Really what guys like that are doing is using pejorative labelling to reduce your choices - the mass media do this all the time in politics. You're not supposed to notice but, for example, only about 3% of the mainstream media stories about Eliot Spitzer - you know, the hooker booker guy - mention that he's a Democrat - and then only in the fine print - but damn near every single one of the stories about Larry Craig - a guy I think was targetted and set up -stress that he's a Republican. Well, you know, to a lot of IBM and Red Hat people selling Linux, Sun's the enemy: so I get identified as a Sun guy by people who don't want you talking to me - but is the Solaris/CMT combination right for you? At this point how would I know? it's possible, I'd guess it's even likely - but what I think is that we're not going to know one way or the other until we see how your application scales up on it and we work out the cost numbers.

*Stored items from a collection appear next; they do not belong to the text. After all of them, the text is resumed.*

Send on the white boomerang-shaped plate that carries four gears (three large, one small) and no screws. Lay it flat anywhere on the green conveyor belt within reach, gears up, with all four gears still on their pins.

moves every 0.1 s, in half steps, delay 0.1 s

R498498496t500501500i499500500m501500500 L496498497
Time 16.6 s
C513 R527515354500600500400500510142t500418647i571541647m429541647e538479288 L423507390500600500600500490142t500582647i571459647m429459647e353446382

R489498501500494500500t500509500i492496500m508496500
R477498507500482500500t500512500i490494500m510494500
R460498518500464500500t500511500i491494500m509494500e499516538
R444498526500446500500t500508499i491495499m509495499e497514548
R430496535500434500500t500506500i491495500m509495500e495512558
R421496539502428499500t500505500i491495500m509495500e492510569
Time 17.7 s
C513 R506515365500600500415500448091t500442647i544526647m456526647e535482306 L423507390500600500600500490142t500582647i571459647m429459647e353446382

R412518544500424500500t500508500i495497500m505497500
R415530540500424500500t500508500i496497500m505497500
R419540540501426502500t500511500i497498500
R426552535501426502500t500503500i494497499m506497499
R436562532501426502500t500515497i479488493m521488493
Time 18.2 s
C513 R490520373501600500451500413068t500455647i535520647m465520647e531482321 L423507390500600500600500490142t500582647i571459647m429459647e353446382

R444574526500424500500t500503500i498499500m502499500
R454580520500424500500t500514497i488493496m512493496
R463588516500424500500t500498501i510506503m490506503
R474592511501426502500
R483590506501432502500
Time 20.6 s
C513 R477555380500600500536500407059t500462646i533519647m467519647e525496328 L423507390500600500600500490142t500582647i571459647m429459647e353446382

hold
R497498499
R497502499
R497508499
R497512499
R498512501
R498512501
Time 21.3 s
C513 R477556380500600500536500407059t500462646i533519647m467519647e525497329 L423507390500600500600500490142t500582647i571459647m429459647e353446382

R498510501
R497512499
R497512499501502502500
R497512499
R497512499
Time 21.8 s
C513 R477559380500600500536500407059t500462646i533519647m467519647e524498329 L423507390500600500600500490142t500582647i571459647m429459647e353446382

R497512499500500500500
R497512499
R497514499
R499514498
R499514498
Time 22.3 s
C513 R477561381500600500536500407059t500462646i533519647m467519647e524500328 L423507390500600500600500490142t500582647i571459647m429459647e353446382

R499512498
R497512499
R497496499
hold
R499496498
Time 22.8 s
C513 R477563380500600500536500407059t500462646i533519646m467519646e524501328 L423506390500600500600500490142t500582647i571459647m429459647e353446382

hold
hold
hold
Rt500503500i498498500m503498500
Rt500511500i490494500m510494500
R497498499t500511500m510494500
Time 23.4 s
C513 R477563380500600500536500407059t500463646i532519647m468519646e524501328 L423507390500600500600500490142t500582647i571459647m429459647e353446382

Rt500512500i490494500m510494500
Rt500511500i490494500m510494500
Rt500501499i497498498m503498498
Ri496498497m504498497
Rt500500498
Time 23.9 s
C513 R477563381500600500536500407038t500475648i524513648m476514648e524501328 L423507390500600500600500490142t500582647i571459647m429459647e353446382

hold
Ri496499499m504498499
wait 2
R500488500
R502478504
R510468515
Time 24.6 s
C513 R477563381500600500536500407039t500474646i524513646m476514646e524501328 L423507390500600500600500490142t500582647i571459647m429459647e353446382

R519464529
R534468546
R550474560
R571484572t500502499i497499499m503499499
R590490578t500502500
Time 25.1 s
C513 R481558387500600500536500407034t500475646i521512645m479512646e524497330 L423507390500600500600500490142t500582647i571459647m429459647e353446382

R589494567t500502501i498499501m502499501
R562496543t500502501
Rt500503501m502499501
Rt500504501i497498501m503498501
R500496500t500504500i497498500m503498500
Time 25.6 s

PC: "but what about Linux?

ME: "Linux is great -you know I work with it all the time - but when it comes to complex, mission critical, requirements at your scale it's crippled by x86; and sure, it runs on SPARC too, but not nearly as well as Solaris, so what's the point? You know when I come across as a Linux bigot? When the job is small enough for x86 to be cheap or when the customer needs consistent teraflops and therefore IBM's cell machine - the rest of the time? it's insanely great compared to Windows - you know the gap between Linux and other major Unix lines, Solaris and the BSDs, is much much smaller than that between Linux and Windows - but there is a gap - and why not go with the best?

As I said, I'm biased - everybody says so - but while I wait sleeplessly for PC to call back the good news is that I did get a call about a week later from the Finance guy at XXX: he's wondering when he'll know it's time to pull the plug and start over.


Paul Murphy wrote and published The Unix Guide to Defenestration. Murphy is a 25-year veteran of the I.T. consulting industry, specializing in Unix and Unix-related management issues.